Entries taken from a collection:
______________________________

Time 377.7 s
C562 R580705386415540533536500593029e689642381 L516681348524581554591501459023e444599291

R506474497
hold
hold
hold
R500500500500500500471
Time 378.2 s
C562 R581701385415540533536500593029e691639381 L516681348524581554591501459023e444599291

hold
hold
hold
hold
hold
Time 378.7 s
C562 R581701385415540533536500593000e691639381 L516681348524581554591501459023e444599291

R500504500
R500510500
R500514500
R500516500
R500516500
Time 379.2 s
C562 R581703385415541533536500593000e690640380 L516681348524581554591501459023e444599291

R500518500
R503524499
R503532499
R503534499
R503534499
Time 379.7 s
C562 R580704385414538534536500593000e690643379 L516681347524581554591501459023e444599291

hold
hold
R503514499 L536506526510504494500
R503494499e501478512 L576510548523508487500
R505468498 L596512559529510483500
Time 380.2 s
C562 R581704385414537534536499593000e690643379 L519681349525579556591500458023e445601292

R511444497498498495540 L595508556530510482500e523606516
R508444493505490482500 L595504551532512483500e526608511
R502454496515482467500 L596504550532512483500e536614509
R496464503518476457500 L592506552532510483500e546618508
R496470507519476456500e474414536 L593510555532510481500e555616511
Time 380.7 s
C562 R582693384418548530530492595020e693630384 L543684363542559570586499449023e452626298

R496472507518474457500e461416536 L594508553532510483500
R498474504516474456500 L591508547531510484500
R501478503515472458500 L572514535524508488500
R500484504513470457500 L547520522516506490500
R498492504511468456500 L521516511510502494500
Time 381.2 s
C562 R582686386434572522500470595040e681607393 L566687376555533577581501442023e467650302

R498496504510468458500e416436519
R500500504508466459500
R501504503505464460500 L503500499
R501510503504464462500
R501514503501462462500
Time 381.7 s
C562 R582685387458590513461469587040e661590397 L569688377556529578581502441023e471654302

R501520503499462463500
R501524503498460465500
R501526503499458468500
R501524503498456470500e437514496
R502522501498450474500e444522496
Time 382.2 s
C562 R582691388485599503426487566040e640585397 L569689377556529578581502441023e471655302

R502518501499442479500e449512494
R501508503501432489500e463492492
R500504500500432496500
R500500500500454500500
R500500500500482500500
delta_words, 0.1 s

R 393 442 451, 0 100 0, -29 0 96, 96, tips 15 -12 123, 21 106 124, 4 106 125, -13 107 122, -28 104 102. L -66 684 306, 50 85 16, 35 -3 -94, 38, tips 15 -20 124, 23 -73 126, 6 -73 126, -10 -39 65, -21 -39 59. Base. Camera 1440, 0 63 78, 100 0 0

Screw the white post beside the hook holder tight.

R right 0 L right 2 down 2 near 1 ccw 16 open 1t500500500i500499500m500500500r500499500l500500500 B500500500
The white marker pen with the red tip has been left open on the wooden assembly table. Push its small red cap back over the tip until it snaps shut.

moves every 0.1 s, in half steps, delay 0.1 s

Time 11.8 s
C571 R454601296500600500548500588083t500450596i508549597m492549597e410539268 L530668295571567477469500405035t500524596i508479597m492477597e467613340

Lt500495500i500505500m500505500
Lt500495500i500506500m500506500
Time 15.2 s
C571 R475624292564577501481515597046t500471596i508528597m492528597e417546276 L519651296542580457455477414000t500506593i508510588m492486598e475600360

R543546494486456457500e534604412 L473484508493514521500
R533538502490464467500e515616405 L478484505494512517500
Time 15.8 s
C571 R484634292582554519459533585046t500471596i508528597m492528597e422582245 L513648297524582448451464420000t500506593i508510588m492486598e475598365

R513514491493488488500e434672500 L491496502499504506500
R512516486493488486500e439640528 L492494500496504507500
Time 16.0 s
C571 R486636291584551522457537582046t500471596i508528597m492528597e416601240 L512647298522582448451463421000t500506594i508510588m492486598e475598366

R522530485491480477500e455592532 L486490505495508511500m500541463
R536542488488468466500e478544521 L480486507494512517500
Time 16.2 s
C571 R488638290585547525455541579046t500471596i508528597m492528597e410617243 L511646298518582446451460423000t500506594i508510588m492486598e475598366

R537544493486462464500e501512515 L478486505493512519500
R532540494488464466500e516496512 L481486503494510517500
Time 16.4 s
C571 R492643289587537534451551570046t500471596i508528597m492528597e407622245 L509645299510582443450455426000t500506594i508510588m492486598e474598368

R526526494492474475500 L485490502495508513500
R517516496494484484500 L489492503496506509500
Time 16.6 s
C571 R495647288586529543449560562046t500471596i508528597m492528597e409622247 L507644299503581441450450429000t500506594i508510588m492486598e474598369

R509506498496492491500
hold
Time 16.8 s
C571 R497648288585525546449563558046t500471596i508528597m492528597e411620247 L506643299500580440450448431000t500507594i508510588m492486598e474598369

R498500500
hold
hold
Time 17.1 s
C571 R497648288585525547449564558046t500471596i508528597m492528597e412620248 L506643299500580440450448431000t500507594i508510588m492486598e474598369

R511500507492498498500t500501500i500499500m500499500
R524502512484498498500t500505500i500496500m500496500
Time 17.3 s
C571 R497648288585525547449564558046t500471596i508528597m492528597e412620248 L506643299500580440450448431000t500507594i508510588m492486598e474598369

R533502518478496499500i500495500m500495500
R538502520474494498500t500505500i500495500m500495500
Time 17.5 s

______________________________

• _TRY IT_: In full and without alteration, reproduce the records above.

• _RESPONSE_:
Time 377.7 s
C562 R580705386415540533536500593029e689642381 L516681348524581554591501459023e444599291

R506474497
hold
hold
hold
R500500500500500500471
Time 378.2 s
C562 R581701385415540533536500593029e691639381 L516681348524581554591501459023e444599291

hold
hold
hold
hold
hold
Time 378.7 s
C562 R581701385415540533536500593000e691639381 L516681348524581554591501459023e444599291

R500504500
R500510500
R500514500
R500516500
R500516500
Time 379.2 s
C562 R581703385415541533536500593000e690640380 L516681348524581554591501459023e444599291

R500518500
R503524499
R503532499
R503534499
R503534499
Time 379.7 s
C562 R580704385414538534536500593000e690643379 L516681347524581554591501459023e444599291

hold
hold
R503514499 L536506526510504494500
R503494499e501478512 L576510548523508487500
R505468498 L596512559529510483500
Time 380.2 s
C562 R581704385414537534536499593000e690643379 L519681349525579556591500458023e445601292

R511444497498498495540 L595508556530510482500e523606516
R508444493505490482500 L595504551532512483500e526608511
R502454496515482467500 L596504550532512483500e536614509
R496464503518476457500 L592506552532510483500e546618508
R496470507519476456500e474414536 L593510555532510481500e555616511
Time 380.7 s
C562 R582693384418548530530492595020e693630384 L543684363542559570586499449023e452626298

R496472507518474457500e461416536 L594508553532510483500
R498474504516474456500 L591508547531510484500
R501478503515472458500 L572514535524508488500
R500484504513470457500 L547520522516506490500
R498492504511468456500 L521516511510502494500
Time 381.2 s
C562 R582686386434572522500470595040e681607393 L566687376555533577581501442023e467650302

R498496504510468458500e416436519
R500500504508466459500
R501504503505464460500 L503500499
R501510503504464462500
R501514503501462462500
Time 381.7 s
C562 R582685387458590513461469587040e661590397 L569688377556529578581502441023e471654302

R501520503499462463500
R501524503498460465500
R501526503499458468500
R501524503498456470500e437514496
R502522501498450474500e444522496
Time 382.2 s
C562 R582691388485599503426487566040e640585397 L569689377556529578581502441023e471655302

R502518501499442479500e449512494
R501508503501432489500e463492492
R500504500500432496500
R500500500500454500500
R500500500500482500500
delta_words, 0.1 s

R 393 442 451, 0 100 0, -29 0 96, 96, tips 15 -12 123, 21 106 124, 4 106 125, -13 107 122, -28 104 102. L -66 684 306, 50 85 16, 35 -3 -94, 38, tips 15 -20 124, 23 -73 126, 6 -73 126, -10 -39 65, -21 -39 59. Base. Camera 1440, 0 63 78, 100 0 0

Screw the white post beside the hook holder tight.

R right 0 L right 2 down 2 near 1 ccw 16 open 1t500500500i500499500m500500500r500499500l500500500 B500500500
The white marker pen with the red tip has been left open on the wooden assembly table. Push its small red cap back over the tip until it snaps shut.

moves every 0.1 s, in half steps, delay 0.1 s

Time 11.8 s
C571 R454601296500600500548500588083t500450596i508549597m492549597e410539268 L530668295571567477469500405035t500524596i508479597m492477597e467613340

Lt500495500i500505500m500505500
Lt500495500i500506500m500506500
Time 15.2 s
C571 R475624292564577501481515597046t500471596i508528597m492528597e417546276 L519651296542580457455477414000t500506593i508510588m492486598e475600360

R543546494486456457500e534604412 L473484508493514521500
R533538502490464467500e515616405 L478484505494512517500
Time 15.8 s
C571 R484634292582554519459533585046t500471596i508528597m492528597e422582245 L513648297524582448451464420000t500506593i508510588m492486598e475598365

R513514491493488488500e434672500 L491496502499504506500
R512516486493488486500e439640528 L492494500496504507500
Time 16.0 s
C571 R486636291584551522457537582046t500471596i508528597m492528597e416601240 L512647298522582448451463421000t500506594i508510588m492486598e475598366

R522530485491480477500e455592532 L486490505495508511500m500541463
R536542488488468466500e478544521 L480486507494512517500
Time 16.2 s
C571 R488638290585547525455541579046t500471596i508528597m492528597e410617243 L511646298518582446451460423000t500506594i508510588m492486598e475598366

R537544493486462464500e501512515 L478486505493512519500
R532540494488464466500e516496512 L481486503494510517500
Time 16.4 s
C571 R492643289587537534451551570046t500471596i508528597m492528597e407622245 L509645299510582443450455426000t500506594i508510588m492486598e474598368

R526526494492474475500 L485490502495508513500
R517516496494484484500 L489492503496506509500
Time 16.6 s
C571 R495647288586529543449560562046t500471596i508528597m492528597e409622247 L507644299503581441450450429000t500506594i508510588m492486598e474598369

R509506498496492491500
hold
Time 16.8 s
C571 R497648288585525546449563558046t500471596i508528597m492528597e411620247 L506643299500580440450448431000t500507594i508510588m492486598e474598369

R498500500
hold
hold
Time 17.1 s
C571 R497648288585525547449564558046t500471596i508528597m492528597e412620248 L506643299500580440450448431000t500507594i508510588m492486598e474598369

R511500507492498498500t500501500i500499500m500499500
R524502512484498498500t500505500i500496500m500496500
Time 17.3 s
C571 R497648288585525547449564558046t500471596i508528597m492528597e412620248 L506643299500580440450448431000t500507594i508510588m492486598e474598369

R533502518478496499500i500495500m500495500
R538502520474494498500t500505500i500495500m500495500
Time 17.5 s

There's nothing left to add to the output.